Reputation: 11
I recently learned that the PDF files and images I uploaded to my Heroku website were removed whenever I updated the website. Due to this, I have been trying to store my PDFs in my MongoDB database using Mongoengine (with Flask and Python), and then retrieving them and storing them in the static folder (I was able to successfully do this with my images), with no luck.
Below is the relevant code for my Mongoengine class:
class Article(Document):
uploaded_content = FileField() # Field for storing PDF
uploaded_content_name = StringField() # File name for PDF
The relevant code for my Flask route that is trying to store the PDF:
data = Article()
if request.files['uploaded-article']:
data.uploaded_content = request.files['uploaded-article']
# uploaded_content_name given random name below, and stored in
# database
And then here is my code that tries to retrieve the PDF from mongoengine, and save it to my blog folder:
articles = Article.objects()
for art in articles:
path = os.path.join(app.config['BLOG_FOLDER'], art.uploaded_content_name)

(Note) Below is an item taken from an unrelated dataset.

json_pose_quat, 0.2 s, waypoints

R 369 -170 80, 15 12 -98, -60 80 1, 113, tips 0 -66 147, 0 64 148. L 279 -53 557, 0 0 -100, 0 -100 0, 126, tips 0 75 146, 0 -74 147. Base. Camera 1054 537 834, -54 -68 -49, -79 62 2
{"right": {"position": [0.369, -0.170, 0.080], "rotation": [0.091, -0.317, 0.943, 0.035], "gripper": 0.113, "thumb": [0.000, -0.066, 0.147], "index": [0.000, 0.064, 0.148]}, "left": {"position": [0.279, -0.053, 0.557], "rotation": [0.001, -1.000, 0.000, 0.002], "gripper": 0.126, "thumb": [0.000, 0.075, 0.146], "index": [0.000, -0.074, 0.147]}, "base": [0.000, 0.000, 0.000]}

if not os.path.isfile(path):
f = open(art.uploaded_content.read(), 'wb') # This lines gives the error
f.save(os.path.join(app.config['BLOG_FOLDER'] + art.uploaded_content_name), "PDF")
The line that gives me the error is when I try to open the PDF file I stored in my database. I have tried many different ways and have gotten various errors, but one I get is:
No such file or directory: b''
. I can confirm that if I read() the database object, its just an empty byte string.
I have also tried changing my flask route to the code below, by storing the open PDF from Flask's request object. However, this gave me the error ValueError: embedded null byte
when I tried to open it. However, the read() method gave me at least a really long byte string.
data = Article()
if request.files['uploaded-article']:
# store the PDF in the blog folder
article_pdf = request.files['uploaded-article']
article_pdf.save(os.path.join(app.config['BLOG_FOLDER'], article_pdf_filename))
# Open the PDF just stored in the blog folder
with open(os.path.join(app.config['BLOG_FOLDER'], article_pdf_filename), 'rb') as f:
# Store the opened PDF in the database
data.uploaded_content.put(f)
f.close()
# uploaded_content_name given random name below, and stored in
# database
Another random thing I tried was trying to open the PDF file using the BytesIO data structure, but it resulted in the same error above of an embedded null byte.
Are there any suggestions for how I can properly store and retrieve my PDF from my mongoengine database? My apologies for the complexity of my question - however, if needed I can add more details. If there are any alternative ways of storing my PDFs so they do not get lost on Heroku, I would take that as a valid solution as well.
Upvotes: 0
Views: 646
Reputation: 11
As a reference for the future, it looks like this was not working because I did not set the content type correctly when putting the pdf in. My original code when saving the PDF to the data.uploaded_content field was:
data.uploaded_content.put(f)
However, I needed to define the mimetype correctly:
data.uploaded_content.put(f, content_type='application/pdf')
With this change it then worked, and I was able to successfully store the PDF in mongoengine. As far as storing the PDF to a folder after it was successfully uploaded, I used the following code:
if art.uploaded_content_name:
extension = art.uploaded_content_name.rsplit('.', 1)[1].lower()
path = os.path.join(app.config['BLOG_FOLDER'], art.uploaded_content_name)
if not os.path.isfile(path):
pdf = art.uploaded_content.read()
with open(os.path.join(app.config['BLOG_FOLDER'], art.uploaded_content_name), 'wb') as f:
f.write(pdf)
Upvotes: 1